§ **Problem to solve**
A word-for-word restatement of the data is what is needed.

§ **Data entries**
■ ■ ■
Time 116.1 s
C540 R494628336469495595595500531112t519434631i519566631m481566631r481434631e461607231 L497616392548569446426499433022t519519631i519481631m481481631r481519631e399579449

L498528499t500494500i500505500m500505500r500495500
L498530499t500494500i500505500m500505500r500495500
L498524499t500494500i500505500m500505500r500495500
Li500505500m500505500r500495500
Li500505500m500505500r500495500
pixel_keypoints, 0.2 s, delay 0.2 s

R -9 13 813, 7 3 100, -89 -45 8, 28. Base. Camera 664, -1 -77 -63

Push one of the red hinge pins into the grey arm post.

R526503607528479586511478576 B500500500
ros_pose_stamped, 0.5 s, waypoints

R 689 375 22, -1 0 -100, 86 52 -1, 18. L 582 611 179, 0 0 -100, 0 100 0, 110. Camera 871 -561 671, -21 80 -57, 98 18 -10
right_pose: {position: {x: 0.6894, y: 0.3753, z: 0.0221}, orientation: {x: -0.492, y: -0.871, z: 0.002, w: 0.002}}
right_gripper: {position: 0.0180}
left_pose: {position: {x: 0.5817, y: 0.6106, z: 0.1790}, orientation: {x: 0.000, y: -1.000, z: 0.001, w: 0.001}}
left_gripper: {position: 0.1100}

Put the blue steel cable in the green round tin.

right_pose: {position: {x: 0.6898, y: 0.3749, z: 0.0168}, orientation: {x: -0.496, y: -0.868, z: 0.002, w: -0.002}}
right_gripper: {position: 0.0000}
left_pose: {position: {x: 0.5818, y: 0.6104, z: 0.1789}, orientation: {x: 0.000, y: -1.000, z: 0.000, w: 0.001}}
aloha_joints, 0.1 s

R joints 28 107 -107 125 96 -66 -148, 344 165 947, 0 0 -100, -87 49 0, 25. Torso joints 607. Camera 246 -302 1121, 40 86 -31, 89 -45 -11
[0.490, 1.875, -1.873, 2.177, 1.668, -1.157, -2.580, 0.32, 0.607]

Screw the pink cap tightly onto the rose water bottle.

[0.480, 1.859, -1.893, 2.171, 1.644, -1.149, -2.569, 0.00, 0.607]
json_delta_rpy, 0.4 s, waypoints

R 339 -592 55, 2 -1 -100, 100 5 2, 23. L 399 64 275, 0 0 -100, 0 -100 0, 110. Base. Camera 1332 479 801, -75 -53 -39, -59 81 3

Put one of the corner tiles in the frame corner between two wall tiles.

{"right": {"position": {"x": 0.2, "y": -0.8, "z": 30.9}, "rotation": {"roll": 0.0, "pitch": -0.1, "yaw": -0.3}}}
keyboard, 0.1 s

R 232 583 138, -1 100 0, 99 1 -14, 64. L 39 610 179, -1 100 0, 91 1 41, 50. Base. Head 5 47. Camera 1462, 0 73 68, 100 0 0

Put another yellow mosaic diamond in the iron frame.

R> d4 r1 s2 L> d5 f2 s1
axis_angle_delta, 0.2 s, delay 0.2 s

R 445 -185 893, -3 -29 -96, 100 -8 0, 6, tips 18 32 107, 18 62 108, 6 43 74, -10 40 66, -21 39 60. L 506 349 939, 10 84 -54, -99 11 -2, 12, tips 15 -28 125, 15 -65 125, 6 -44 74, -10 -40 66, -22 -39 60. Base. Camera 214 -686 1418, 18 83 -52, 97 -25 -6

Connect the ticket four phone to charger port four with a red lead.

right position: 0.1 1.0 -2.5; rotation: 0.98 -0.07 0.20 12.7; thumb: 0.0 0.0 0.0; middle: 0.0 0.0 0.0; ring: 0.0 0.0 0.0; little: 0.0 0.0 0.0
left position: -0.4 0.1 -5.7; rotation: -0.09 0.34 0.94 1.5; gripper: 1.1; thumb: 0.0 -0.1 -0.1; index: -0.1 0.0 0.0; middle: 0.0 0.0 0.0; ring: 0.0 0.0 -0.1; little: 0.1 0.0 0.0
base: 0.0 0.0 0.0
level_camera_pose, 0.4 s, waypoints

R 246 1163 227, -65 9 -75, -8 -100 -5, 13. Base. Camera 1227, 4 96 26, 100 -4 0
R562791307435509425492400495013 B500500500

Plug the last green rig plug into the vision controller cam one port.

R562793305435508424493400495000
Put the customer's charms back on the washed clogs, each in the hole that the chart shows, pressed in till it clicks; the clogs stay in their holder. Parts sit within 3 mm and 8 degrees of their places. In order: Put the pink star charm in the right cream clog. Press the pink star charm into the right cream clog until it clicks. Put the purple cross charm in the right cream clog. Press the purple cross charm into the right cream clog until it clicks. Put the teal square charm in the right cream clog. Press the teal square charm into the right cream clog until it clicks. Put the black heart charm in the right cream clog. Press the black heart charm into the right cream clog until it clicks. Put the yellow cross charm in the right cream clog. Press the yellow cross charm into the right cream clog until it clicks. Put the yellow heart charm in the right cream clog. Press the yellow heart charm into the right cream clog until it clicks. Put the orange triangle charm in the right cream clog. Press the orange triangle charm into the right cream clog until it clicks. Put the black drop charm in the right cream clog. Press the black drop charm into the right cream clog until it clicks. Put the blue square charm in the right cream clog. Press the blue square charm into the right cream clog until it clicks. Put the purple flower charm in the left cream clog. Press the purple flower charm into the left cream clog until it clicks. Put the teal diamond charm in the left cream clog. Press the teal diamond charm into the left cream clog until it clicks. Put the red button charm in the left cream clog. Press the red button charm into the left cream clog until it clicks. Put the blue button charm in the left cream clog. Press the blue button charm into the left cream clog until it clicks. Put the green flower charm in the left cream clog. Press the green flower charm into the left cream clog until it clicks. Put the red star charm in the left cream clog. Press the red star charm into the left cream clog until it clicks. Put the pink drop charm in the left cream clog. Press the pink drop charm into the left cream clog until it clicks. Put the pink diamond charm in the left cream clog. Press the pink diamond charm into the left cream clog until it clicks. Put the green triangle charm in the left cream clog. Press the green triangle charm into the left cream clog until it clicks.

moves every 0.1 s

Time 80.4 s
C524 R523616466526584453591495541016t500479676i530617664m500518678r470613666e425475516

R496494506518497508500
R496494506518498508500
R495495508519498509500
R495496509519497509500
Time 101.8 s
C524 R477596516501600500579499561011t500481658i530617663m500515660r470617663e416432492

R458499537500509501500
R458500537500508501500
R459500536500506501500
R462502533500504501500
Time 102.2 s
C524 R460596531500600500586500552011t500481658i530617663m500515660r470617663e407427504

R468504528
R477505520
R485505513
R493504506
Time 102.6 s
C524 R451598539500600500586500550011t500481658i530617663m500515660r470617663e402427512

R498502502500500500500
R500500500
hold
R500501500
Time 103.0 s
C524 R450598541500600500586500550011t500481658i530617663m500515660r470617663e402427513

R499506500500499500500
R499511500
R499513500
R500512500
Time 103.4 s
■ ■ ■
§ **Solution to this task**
Time 116.1 s
C540 R494628336469495595595500531112t519434631i519566631m481566631r481434631e461607231 L497616392548569446426499433022t519519631i519481631m481481631r481519631e399579449

L498528499t500494500i500505500m500505500r500495500
L498530499t500494500i500505500m500505500r500495500
L498524499t500494500i500505500m500505500r500495500
Li500505500m500505500r500495500
Li500505500m500505500r500495500
pixel_keypoints, 0.2 s, delay 0.2 s

R -9 13 813, 7 3 100, -89 -45 8, 28. Base. Camera 664, -1 -77 -63

Push one of the red hinge pins into the grey arm post.

R526503607528479586511478576 B500500500
ros_pose_stamped, 0.5 s, waypoints

R 689 375 22, -1 0 -100, 86 52 -1, 18. L 582 611 179, 0 0 -100, 0 100 0, 110. Camera 871 -561 671, -21 80 -57, 98 18 -10
right_pose: {position: {x: 0.6894, y: 0.3753, z: 0.0221}, orientation: {x: -0.492, y: -0.871, z: 0.002, w: 0.002}}
right_gripper: {position: 0.0180}
left_pose: {position: {x: 0.5817, y: 0.6106, z: 0.1790}, orientation: {x: 0.000, y: -1.000, z: 0.001, w: 0.001}}
left_gripper: {position: 0.1100}

Put the blue steel cable in the green round tin.

right_pose: {position: {x: 0.6898, y: 0.3749, z: 0.0168}, orientation: {x: -0.496, y: -0.868, z: 0.002, w: -0.002}}
right_gripper: {position: 0.0000}
left_pose: {position: {x: 0.5818, y: 0.6104, z: 0.1789}, orientation: {x: 0.000, y: -1.000, z: 0.000, w: 0.001}}
aloha_joints, 0.1 s

R joints 28 107 -107 125 96 -66 -148, 344 165 947, 0 0 -100, -87 49 0, 25. Torso joints 607. Camera 246 -302 1121, 40 86 -31, 89 -45 -11
[0.490, 1.875, -1.873, 2.177, 1.668, -1.157, -2.580, 0.32, 0.607]

Screw the pink cap tightly onto the rose water bottle.

[0.480, 1.859, -1.893, 2.171, 1.644, -1.149, -2.569, 0.00, 0.607]
json_delta_rpy, 0.4 s, waypoints

R 339 -592 55, 2 -1 -100, 100 5 2, 23. L 399 64 275, 0 0 -100, 0 -100 0, 110. Base. Camera 1332 479 801, -75 -53 -39, -59 81 3

Put one of the corner tiles in the frame corner between two wall tiles.

{"right": {"position": {"x": 0.2, "y": -0.8, "z": 30.9}, "rotation": {"roll": 0.0, "pitch": -0.1, "yaw": -0.3}}}
keyboard, 0.1 s

R 232 583 138, -1 100 0, 99 1 -14, 64. L 39 610 179, -1 100 0, 91 1 41, 50. Base. Head 5 47. Camera 1462, 0 73 68, 100 0 0

Put another yellow mosaic diamond in the iron frame.

R> d4 r1 s2 L> d5 f2 s1
axis_angle_delta, 0.2 s, delay 0.2 s

R 445 -185 893, -3 -29 -96, 100 -8 0, 6, tips 18 32 107, 18 62 108, 6 43 74, -10 40 66, -21 39 60. L 506 349 939, 10 84 -54, -99 11 -2, 12, tips 15 -28 125, 15 -65 125, 6 -44 74, -10 -40 66, -22 -39 60. Base. Camera 214 -686 1418, 18 83 -52, 97 -25 -6

Connect the ticket four phone to charger port four with a red lead.

right position: 0.1 1.0 -2.5; rotation: 0.98 -0.07 0.20 12.7; thumb: 0.0 0.0 0.0; middle: 0.0 0.0 0.0; ring: 0.0 0.0 0.0; little: 0.0 0.0 0.0
left position: -0.4 0.1 -5.7; rotation: -0.09 0.34 0.94 1.5; gripper: 1.1; thumb: 0.0 -0.1 -0.1; index: -0.1 0.0 0.0; middle: 0.0 0.0 0.0; ring: 0.0 0.0 -0.1; little: 0.1 0.0 0.0
base: 0.0 0.0 0.0
level_camera_pose, 0.4 s, waypoints

R 246 1163 227, -65 9 -75, -8 -100 -5, 13. Base. Camera 1227, 4 96 26, 100 -4 0
R562791307435509425492400495013 B500500500

Plug the last green rig plug into the vision controller cam one port.

R562793305435508424493400495000
Put the customer's charms back on the washed clogs, each in the hole that the chart shows, pressed in till it clicks; the clogs stay in their holder. Parts sit within 3 mm and 8 degrees of their places. In order: Put the pink star charm in the right cream clog. Press the pink star charm into the right cream clog until it clicks. Put the purple cross charm in the right cream clog. Press the purple cross charm into the right cream clog until it clicks. Put the teal square charm in the right cream clog. Press the teal square charm into the right cream clog until it clicks. Put the black heart charm in the right cream clog. Press the black heart charm into the right cream clog until it clicks. Put the yellow cross charm in the right cream clog. Press the yellow cross charm into the right cream clog until it clicks. Put the yellow heart charm in the right cream clog. Press the yellow heart charm into the right cream clog until it clicks. Put the orange triangle charm in the right cream clog. Press the orange triangle charm into the right cream clog until it clicks. Put the black drop charm in the right cream clog. Press the black drop charm into the right cream clog until it clicks. Put the blue square charm in the right cream clog. Press the blue square charm into the right cream clog until it clicks. Put the purple flower charm in the left cream clog. Press the purple flower charm into the left cream clog until it clicks. Put the teal diamond charm in the left cream clog. Press the teal diamond charm into the left cream clog until it clicks. Put the red button charm in the left cream clog. Press the red button charm into the left cream clog until it clicks. Put the blue button charm in the left cream clog. Press the blue button charm into the left cream clog until it clicks. Put the green flower charm in the left cream clog. Press the green flower charm into the left cream clog until it clicks. Put the red star charm in the left cream clog. Press the red star charm into the left cream clog until it clicks. Put the pink drop charm in the left cream clog. Press the pink drop charm into the left cream clog until it clicks. Put the pink diamond charm in the left cream clog. Press the pink diamond charm into the left cream clog until it clicks. Put the green triangle charm in the left cream clog. Press the green triangle charm into the left cream clog until it clicks.

moves every 0.1 s

Time 80.4 s
C524 R523616466526584453591495541016t500479676i530617664m500518678r470613666e425475516

R496494506518497508500
R496494506518498508500
R495495508519498509500
R495496509519497509500
Time 101.8 s
C524 R477596516501600500579499561011t500481658i530617663m500515660r470617663e416432492

R458499537500509501500
R458500537500508501500
R459500536500506501500
R462502533500504501500
Time 102.2 s
C524 R460596531500600500586500552011t500481658i530617663m500515660r470617663e407427504

R468504528
R477505520
R485505513
R493504506
Time 102.6 s
C524 R451598539500600500586500550011t500481658i530617663m500515660r470617663e402427512

R498502502500500500500
R500500500
hold
R500501500
Time 103.0 s
C524 R450598541500600500586500550011t500481658i530617663m500515660r470617663e402427513

R499506500500499500500
R499511500
R499513500
R500512500
Time 103.4 s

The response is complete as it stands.